The latest Healthtech M&A Market Report by Hampleton Partners shows the sector's largest deal in the first half year was the $4.9 billion cash acquisition of Cotiviti Holdings, a healthcare analytics and payments business, by Verscend Technologies, a portfolio company of Veritas Capital.
The acquisition, valued at 19.7 times EBITDA and at a 136% premium to Cotiviti's IPO common stock price, demonstrated the heightened willingness of private equity investors to chase big-ticket deals in healthcare.
The healthtech sector's second largest transaction was the $2.1 billion offer from Platinum Equity for Johnson & Johnson's LifeScan unit, a manufacturer of blood glucose monitoring systems.
In third place was the $1.9 billion acquisition of Alphabet-backed Flatiron Health, an electronic health record software specialist with a focus on oncology, by Swiss drugmaker Roche Holding, adding to its existing stake, for a total value of $2.1 billion.
The two other private equity deals that made it into the top ten biggest transactions were the $1.05 billion cash acquisition of General Electric's health-care technology unit by Veritas Capital and Vista Equity Partners' investment in software company Allocate.
Hampleton Partners director and healthtech sector principal Jonathan Simnett said: "The data revolution is helping transform healthcare and is offering individuals, as well as clinicians, the opportunity to track, manage and improve health in real-time by using wearables and personalised apps.

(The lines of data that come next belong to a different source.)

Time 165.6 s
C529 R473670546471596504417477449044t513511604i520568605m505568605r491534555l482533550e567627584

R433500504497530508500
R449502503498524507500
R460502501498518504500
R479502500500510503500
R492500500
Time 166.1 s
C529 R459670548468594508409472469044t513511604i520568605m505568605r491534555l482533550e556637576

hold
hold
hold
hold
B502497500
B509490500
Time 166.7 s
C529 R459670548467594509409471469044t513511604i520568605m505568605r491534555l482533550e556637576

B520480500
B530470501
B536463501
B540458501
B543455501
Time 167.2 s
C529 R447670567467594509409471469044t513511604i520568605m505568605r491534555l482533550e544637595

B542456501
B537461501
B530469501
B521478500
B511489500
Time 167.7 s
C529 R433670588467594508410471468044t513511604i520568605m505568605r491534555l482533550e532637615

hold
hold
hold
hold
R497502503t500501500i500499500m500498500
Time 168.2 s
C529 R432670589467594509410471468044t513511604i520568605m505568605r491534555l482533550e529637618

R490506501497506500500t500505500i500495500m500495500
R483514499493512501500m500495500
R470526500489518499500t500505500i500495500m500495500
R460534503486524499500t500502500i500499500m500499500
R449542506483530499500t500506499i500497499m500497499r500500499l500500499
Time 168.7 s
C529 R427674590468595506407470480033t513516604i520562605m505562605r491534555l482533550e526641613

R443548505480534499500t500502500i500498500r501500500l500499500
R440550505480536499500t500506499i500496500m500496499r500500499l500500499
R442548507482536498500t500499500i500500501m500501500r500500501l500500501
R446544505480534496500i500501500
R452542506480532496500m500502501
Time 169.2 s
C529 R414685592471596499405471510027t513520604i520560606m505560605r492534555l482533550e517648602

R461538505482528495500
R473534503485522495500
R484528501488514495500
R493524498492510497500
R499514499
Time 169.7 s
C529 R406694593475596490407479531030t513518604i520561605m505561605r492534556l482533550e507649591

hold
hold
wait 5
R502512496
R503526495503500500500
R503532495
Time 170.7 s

"These trillions of health and well-being data points all need monitoring and analysing to provide the effective diagnostics that practitioners need to improve outcomes. Hampleton expects companies expert in big data analytics, and those using new technologies such as blockchain and artificial intelligence, which increase the effectiveness of healthcare services, are going to be in demand going forward."
However, the sector the highly acquisitive incumbents such as Philips, IMSHealth, Allscripts, Ability, Roper and Harris, are also facing competition from tech giants.
Amazon's purchase of online pharmacy PillPack, for a reported value of just under $1.0 billion, underscores the company's ambitions in healthcare after its joint venture announcement for employee healthcare services provision with Berkshire Hathaway and JPMorgan.
The potential for Amazon to combine its ecommerce, video platform, massive outsourced web services expertise and customer reach into a one-stop shop for consumer verticals like healthcare, could trigger further defensive acquisitions in the months and years to come, the report claims.
Simnett continued: "Ageing populations, increasing patient demands and the rise of lifestyle diseases, coupled with pressure on service delivery budgets are forcing public and private healthcare providers faced with unsustainable care models to innovate to improve the quality of delivery and lower costs.
"This is prompting tech giants, including Amazon, Apple, Google and IBM to target the healthcare sector in competition with private equity, but they'll all face strong competition for deals from incumbent healthtech providers, many of whom are under growing pressure to maintain their top-line organic growth and sharpen their market focus. This is all good news for healthtech companies considering an exit in coming months."